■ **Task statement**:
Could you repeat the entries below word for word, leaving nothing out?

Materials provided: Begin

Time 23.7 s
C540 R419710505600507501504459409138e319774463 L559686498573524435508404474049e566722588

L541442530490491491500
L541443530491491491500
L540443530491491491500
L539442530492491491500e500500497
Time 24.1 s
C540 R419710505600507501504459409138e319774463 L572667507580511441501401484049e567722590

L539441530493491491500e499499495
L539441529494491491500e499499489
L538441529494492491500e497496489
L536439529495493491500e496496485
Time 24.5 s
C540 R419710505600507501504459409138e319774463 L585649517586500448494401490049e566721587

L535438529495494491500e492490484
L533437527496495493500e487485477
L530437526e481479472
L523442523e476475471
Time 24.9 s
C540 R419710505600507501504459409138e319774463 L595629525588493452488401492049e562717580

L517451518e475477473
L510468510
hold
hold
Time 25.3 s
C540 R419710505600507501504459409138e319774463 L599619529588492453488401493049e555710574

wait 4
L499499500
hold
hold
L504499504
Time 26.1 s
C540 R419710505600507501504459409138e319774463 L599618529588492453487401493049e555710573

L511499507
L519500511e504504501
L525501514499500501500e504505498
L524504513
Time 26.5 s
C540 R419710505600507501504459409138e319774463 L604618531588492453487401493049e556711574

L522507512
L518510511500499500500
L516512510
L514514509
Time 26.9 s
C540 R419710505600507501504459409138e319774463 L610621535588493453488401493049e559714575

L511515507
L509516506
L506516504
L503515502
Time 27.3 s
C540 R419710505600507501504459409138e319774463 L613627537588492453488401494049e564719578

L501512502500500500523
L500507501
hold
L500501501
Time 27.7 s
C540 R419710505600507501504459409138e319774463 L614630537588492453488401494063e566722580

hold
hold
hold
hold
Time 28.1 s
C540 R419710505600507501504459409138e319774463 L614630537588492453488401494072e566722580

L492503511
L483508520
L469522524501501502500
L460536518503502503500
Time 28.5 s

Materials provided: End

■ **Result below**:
Time 23.7 s
C540 R419710505600507501504459409138e319774463 L559686498573524435508404474049e566722588

L541442530490491491500
L541443530491491491500
L540443530491491491500
L539442530492491491500e500500497
Time 24.1 s
C540 R419710505600507501504459409138e319774463 L572667507580511441501401484049e567722590

L539441530493491491500e499499495
L539441529494491491500e499499489
L538441529494492491500e497496489
L536439529495493491500e496496485
Time 24.5 s
C540 R419710505600507501504459409138e319774463 L585649517586500448494401490049e566721587

L535438529495494491500e492490484
L533437527496495493500e487485477
L530437526e481479472
L523442523e476475471
Time 24.9 s
C540 R419710505600507501504459409138e319774463 L595629525588493452488401492049e562717580

L517451518e475477473
L510468510
hold
hold
Time 25.3 s
C540 R419710505600507501504459409138e319774463 L599619529588492453488401493049e555710574

wait 4
L499499500
hold
hold
L504499504
Time 26.1 s
C540 R419710505600507501504459409138e319774463 L599618529588492453487401493049e555710573

L511499507
L519500511e504504501
L525501514499500501500e504505498
L524504513
Time 26.5 s
C540 R419710505600507501504459409138e319774463 L604618531588492453487401493049e556711574

L522507512
L518510511500499500500
L516512510
L514514509
Time 26.9 s
C540 R419710505600507501504459409138e319774463 L610621535588493453488401493049e559714575

L511515507
L509516506
L506516504
L503515502
Time 27.3 s
C540 R419710505600507501504459409138e319774463 L613627537588492453488401494049e564719578

L501512502500500500523
L500507501
hold
L500501501
Time 27.7 s
C540 R419710505600507501504459409138e319774463 L614630537588492453488401494063e566722580

hold
hold
hold
hold
Time 28.1 s
C540 R419710505600507501504459409138e319774463 L614630537588492453488401494072e566722580

L492503511
L483508520
L469522524501501502500
L460536518503502503500
Time 28.5 s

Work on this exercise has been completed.